The latest fundraise welcomed Singapore sovereign wealth fund GIC onto Quantexa’s cap table, with existing investors including Warburg Pincus and British Patient Capital also tagging along. Besides supporting new technology development, Quantexa are also looking to use the capital to grow inorganically through acquisitions.
🤝 Wealth management consolidation
Two of the UK’s largest wealth managers are set to combine after Rathbones announced a £839m deal to acquire Investec’s UK wealth management arm. The tie-up gives the pair a combined £100bn in assets under management, creating the UK’s “leading” discretionary fund manager according to Rathbones Chairman Clive Bannister. CEO Paul Stockton was relatively open about the defensive nature of the deal, claiming it allowed the combined business to benefit from cost synergies, whilst separately warning there could potentially be job losses on the horizon.
⌛ Pension fund windfall
Defined benefit pension funds are set to scoop a £30bn windfall as life expectancy falls in the UK. Actuaries’ latest estimates show the average life expectancy fell by six months in 2022 as above-average death rates persisted after the pandemic, reducing the estimated amounts payable by the schemes. For context - total liabilities for defined benefit schemes in the UK stood at 1.28tn as at the latest data available from the ONS.
🏛️ BoE Chief Economist laid the groundwork for further rate hikes
Despite remaining somewhat balanced, BoE Chief Economist Huw Pill hinted at a further rate hike in May, claiming the onus remained on ensuring there were enough rate rises to “see the job through” with regards to inflation. However, Pill was cognisant of the recent banking stress and the effect that rate rises could have on the financial system. He claimed the MPC (committee responsible for rate setting) remained “vigilant” to signs of financial tightening and remained on hand to act on any dislocation in the credit markets. The Pound rose in response.
What Else Happened?
Economics / Politics / General
Sales of London offices nosedived 63% in the first quarter of 2023 compared to the same period last year, as higher borrowing costs and a continued rethink of corporate real estate footprint hit demand. (Note - Manhattan is struggling too)
Screening of foreign investment on national security grounds by the Government will become more transparent, following fears that it is deterring deal making in the UK
Deals
PE giant Apollo Management sweetened the deal for John Wood shareholders, upping its offer to £1.66bn for the London-listed engineering business; caveat - it’s their final offer
Children-focussed financial services provider GoHenry was acquired by US investment platform Acorns, with founder Louise Hill hoping the combination will support them in their aim to serve customers “through all life stages”

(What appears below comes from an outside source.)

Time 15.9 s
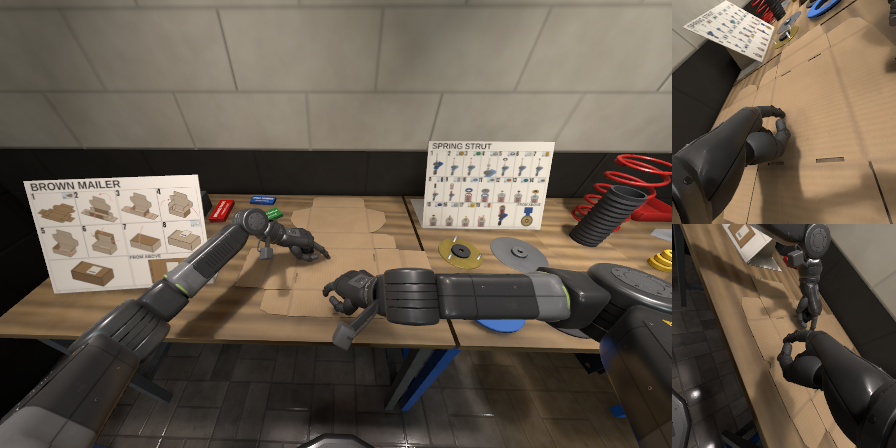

LandVault - a UK startup aiming to create the ‘WordPress’ of metaverse experiences - raised a $3m extension to its 2021 Series B funding round
Company News / Trading Updates
Shares of over-50s insurer Saga slumped 16.5% on Tuesday despite a jump in revenue, as it reported a sharp drop in profit before tax along with only a minor reduction in its sizeable leverage pile. (Official)
London-based fintech Clearbank reported a 20% jump in deposits over recent weeks, as banking turmoil led to firms clamouring for its Bank of England-backed accounts
🌎 Global Snapshot
L’Oreal swooped on Australian cosmetics company Aesop, acquiring the brand from Natura & Co (owner of The Body Shop) in a deal worth $2.5bn.
US job openings fell to their lowest level in two years, signalling the first sign of an easing labour market in the Fed’s fight against inflation.
Australia’s central bank decided to pause interest rate hikes in order to “assess the state of the economy”, warning that the full impact of recent hikes is yet to be felt.